Perlukah Cinta Dijelaskan? Saya pecinta puisi Jalalludin Rumi, penyair sufi yang kejeniusannya telah membius dunia. Selalu terpesona dengan caranya merangkai kata. Ia seperti melihat ke taman sari, menemukan bunga-bunga cinta untuk ia susun menjadi kalimat indah. Membuat saya tercenung dan berpikir. Seperti dalam puisi Karena Cinta ini : Kerana cinta duri menjadi mawar. kerana cinta cuka menjelma jadi anggur segar.
Tapi saya adalah penikmat Rumi yang naif. Semua cinta yang lahir dari pemikirannya pasti soal cinta kepada Allah, sang pemilik alam semesta. Cinta yang takan lumer sekalipun semua berakhir. Dalam pemahaman saya Rumi dibawa ke bawah, ke tatanan relasi manusia. Bahkan kalau menukik lagi ke lembah, cinta antara lelaki dan perempuan.
Contohnya dalam puisi “Hasrat” di bait pertama ini “aku menginginkanmu lebih dari sekadar makanan dan minuman”. Itu kan pas banget ya dibawa ke suasana bila kita sedang jatuh cinta. Jelas banget Rumi sedang mengungkapkan cintanya kepada Allah karena di bait berikutnya ia menulis: “Aku bisa merasakan kehadiranmu di hatiku meskipun kau milik seluruh dunia”.
Baca juga: Rumi dan Law of Attractions
Tapi puisi adalah setumpuk kata yang lahir dari kebijaksanaan jiwa. Mengalir dari saluran hati bernama nurani. Maka menurut saya (lagi) puisi boleh diintreprestasikan lewat nalar rasa. Sangat dipengaruhi “Maqam” seseorang. Oh ya dalam tasawuf istilah “maqam”, maqam bukanlah berarti makam atau kuburan. Maqam merujuk pada tingkatan martabat seorang hamba terhadap khalikNy. Juga sesuatu tingkatan seorang sufi dalam perjalanan spritualnya kepada Allah.

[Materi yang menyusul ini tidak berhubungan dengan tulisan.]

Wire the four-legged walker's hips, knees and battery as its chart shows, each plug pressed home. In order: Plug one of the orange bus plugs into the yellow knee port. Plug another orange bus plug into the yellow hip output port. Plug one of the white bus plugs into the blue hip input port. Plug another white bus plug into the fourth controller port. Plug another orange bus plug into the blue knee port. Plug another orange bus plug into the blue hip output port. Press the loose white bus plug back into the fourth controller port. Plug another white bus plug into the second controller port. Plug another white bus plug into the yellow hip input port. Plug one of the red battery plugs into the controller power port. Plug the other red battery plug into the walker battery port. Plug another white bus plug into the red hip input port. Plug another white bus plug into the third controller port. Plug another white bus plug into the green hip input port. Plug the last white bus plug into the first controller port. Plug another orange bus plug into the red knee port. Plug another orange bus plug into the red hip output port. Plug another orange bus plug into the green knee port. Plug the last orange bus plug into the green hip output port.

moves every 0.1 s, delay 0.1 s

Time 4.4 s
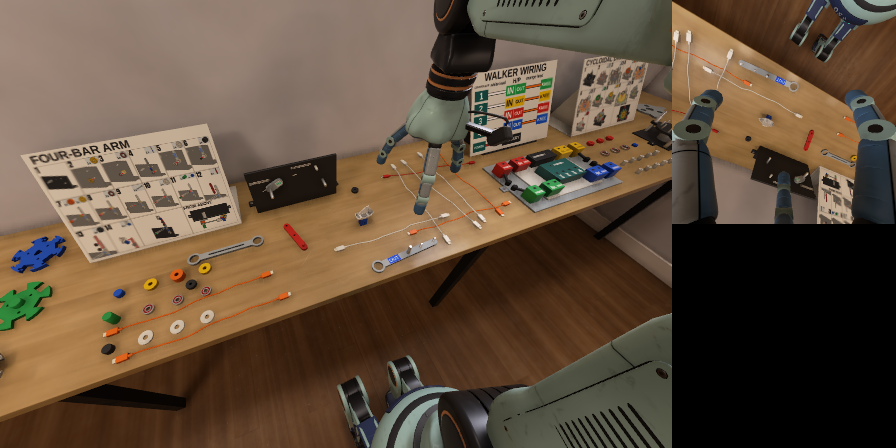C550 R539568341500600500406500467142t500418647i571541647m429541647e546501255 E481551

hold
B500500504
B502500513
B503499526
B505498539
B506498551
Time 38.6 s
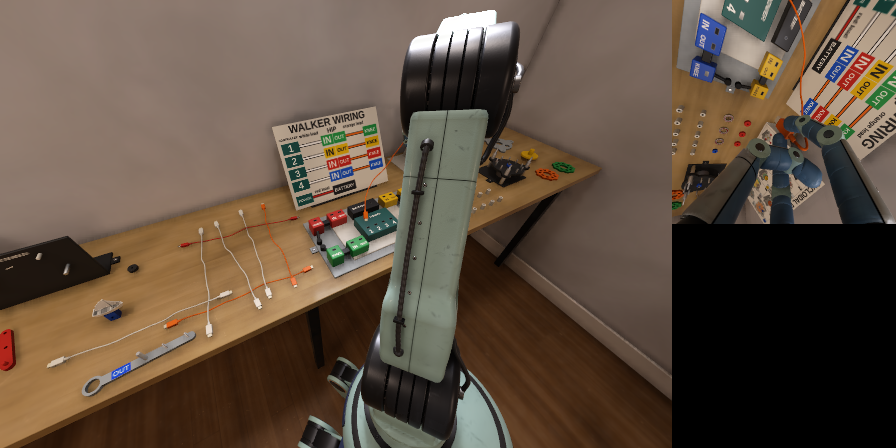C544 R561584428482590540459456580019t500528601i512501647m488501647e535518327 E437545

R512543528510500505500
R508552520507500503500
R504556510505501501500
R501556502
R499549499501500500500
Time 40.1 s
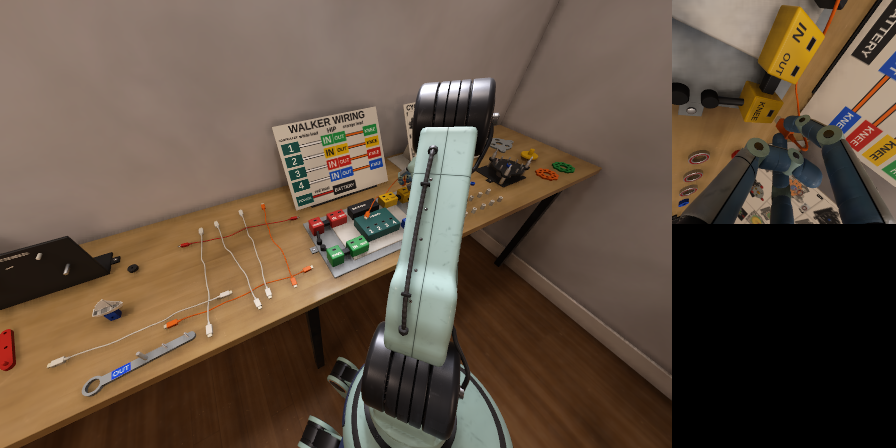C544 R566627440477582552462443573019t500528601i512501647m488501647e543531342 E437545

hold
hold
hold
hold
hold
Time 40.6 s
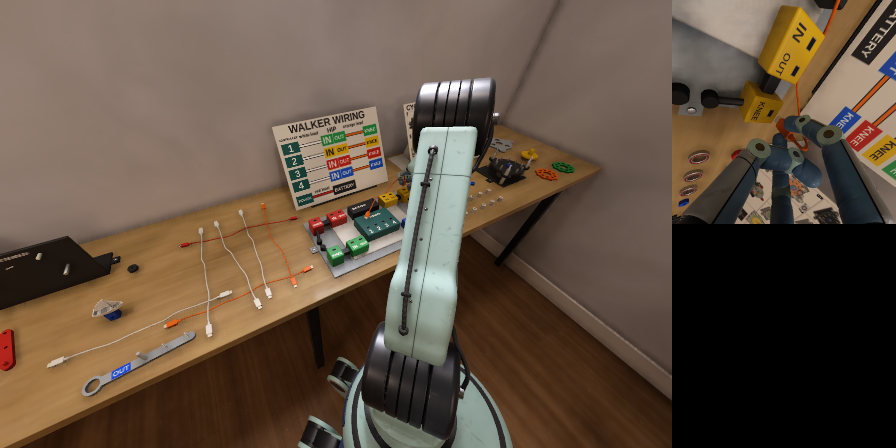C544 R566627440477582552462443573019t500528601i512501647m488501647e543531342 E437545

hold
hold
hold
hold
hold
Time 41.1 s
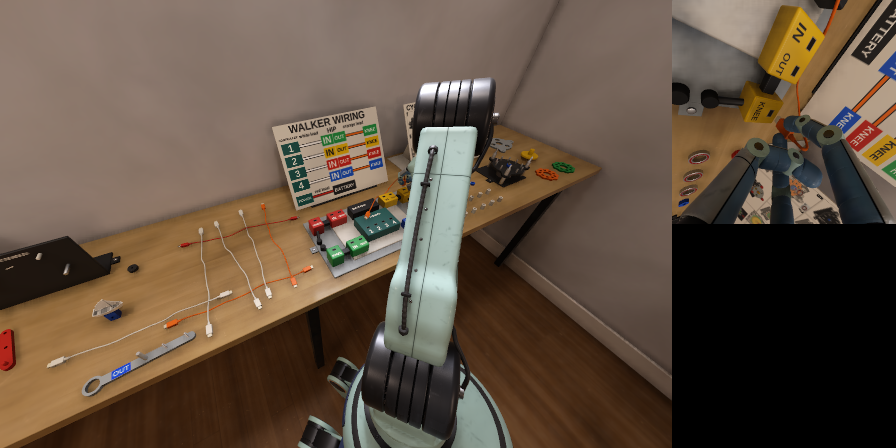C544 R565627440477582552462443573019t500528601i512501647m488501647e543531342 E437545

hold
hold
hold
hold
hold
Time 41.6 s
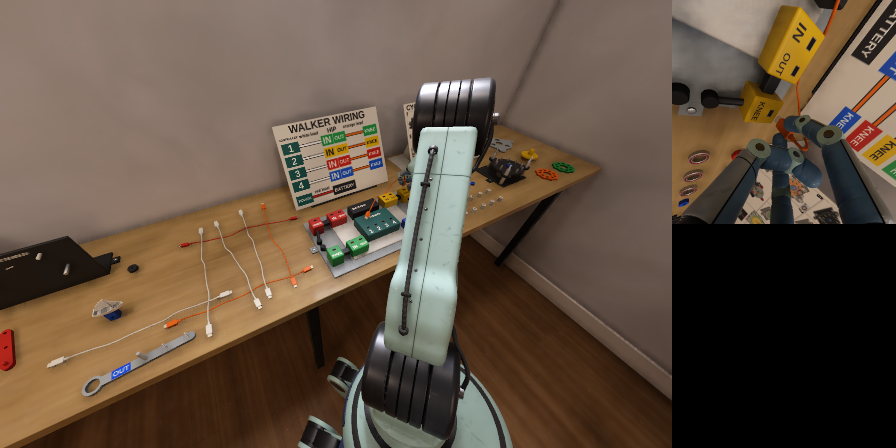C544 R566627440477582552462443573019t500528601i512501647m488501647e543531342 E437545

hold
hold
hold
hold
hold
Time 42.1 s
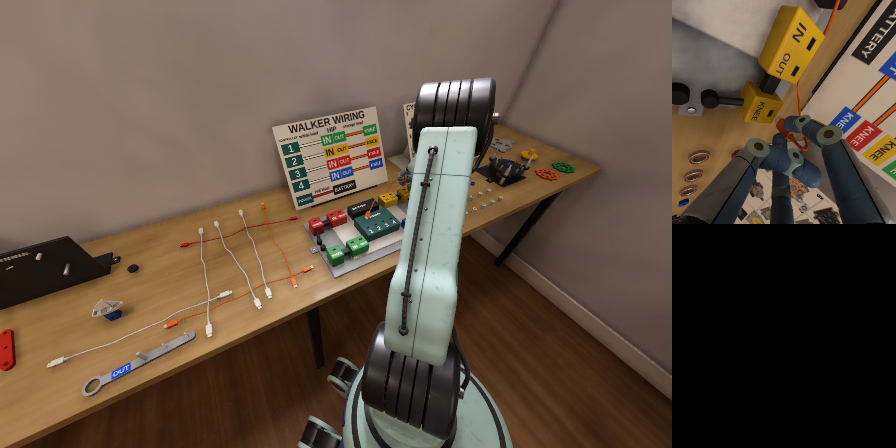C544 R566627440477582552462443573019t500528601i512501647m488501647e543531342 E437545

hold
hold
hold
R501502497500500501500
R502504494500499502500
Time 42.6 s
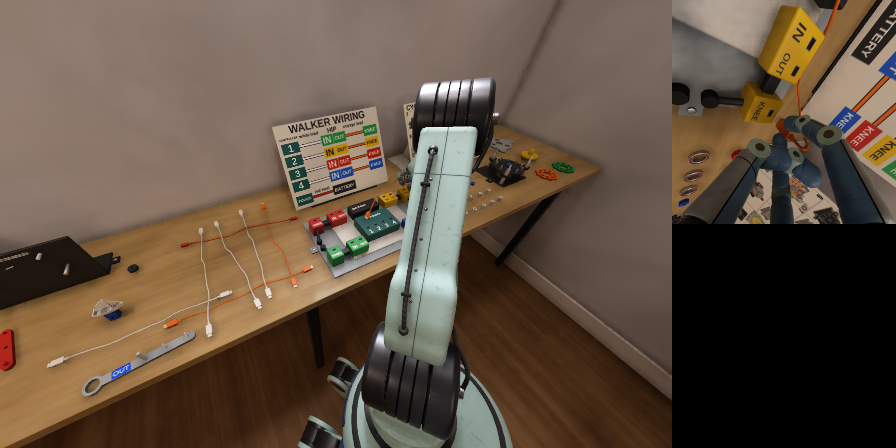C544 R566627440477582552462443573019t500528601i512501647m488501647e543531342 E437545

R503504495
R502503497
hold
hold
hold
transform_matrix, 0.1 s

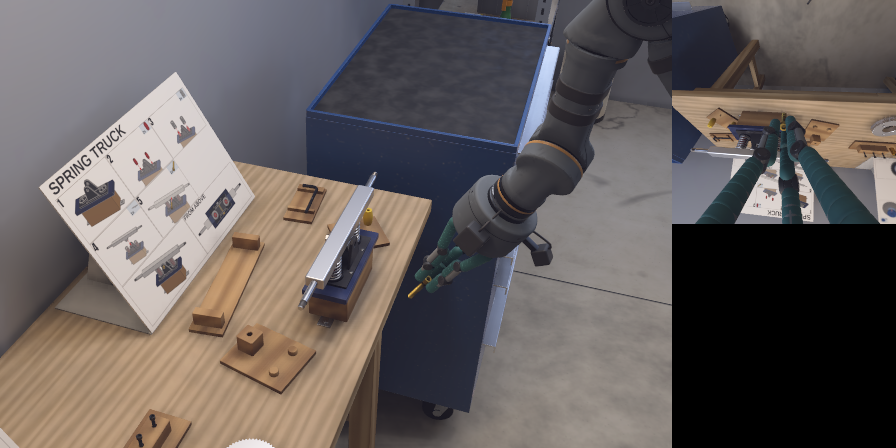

Berarti semua orang berhak memaknai cinta. Jika terdapat ketidak setujuan tak perlu mengkritisi. Bila mereka melihat cinta yang diungkap Rumi adalah efek kasmaran antar dua anak manusia, lelaki dan perempuan, diaminkan saja. Toh Rumi pun pernah memuja gurunya Syams-e-Tabrīzī (atau Syams al-Din Mohammad ) sampai ia merasa gila saat gurunya tersebut pergi meninggalkannya.
Memang Syams pernah tinggal bersama Rumi di Konya, Turki saat ini, selama beberapa tahun. Dari sana Rumi mendapat pencerahan. Mereka pernah pula melakukan perjalanan bersama ke Damaskus di Suriah saat ini. Sampai saat ini banyak kesimpang siuran mengapa Syams meninggalkan Rumi. Satu yang jelas, Rumi patah hati akibat perpisahan tersebut. Puisi-puisinya yang memesona, yang dipuja-puja di seluruh dunia, banyak lahir dari masa-masa sulit tersebut.
Jadi Perlukah Cinta di Jelaskan?
Jadi perlukah cinta dijelaskan?
Menurut saya tidak perlu. Kalau berbakat seperti Rumi buat lah puisi, karya sastra atau hal lainnya sebagai ungkapan. Mendayu-dayu mengekplorasi perasaan dengan sarat makna. Karena penjelasan memerlukan logika.
Jadi sekali lagi perlukah cinta dijelaskan?
Dalam konteks relasi lelaki perempuan, cinta adalah perasaan yang dihadiahkan. Oleh Tuhan pada umat manusia. Bila mereka berpasangan agar mereka saling memiliki, saling memenuhi, saling pengertian, dan saling memberikan kasih sayang satu sama lain.
Di tataran ini idealnya cinta itu bersatunya dua hati. Itu lah mengapa cinta tidak bisa dipaksakan. Cinta hanya disebut saling memiliki jika kedua belah pihak ikhlas. Apa bila salah satu menolak untuk “saling” artinya cinta jadi tidak utuh. Mungkin di sini bisa disebut cinta yang ditolak atau cinta bertepuk sebelah tangan.
Jadi perlurkah cinta dijelaskan? Belajar dari Puisi Rumi, cinta tak perlu penjelasan. Hanya perlu dihayati. Mengambil hikmah dari pengaruhnya terhadap kehidupan kita.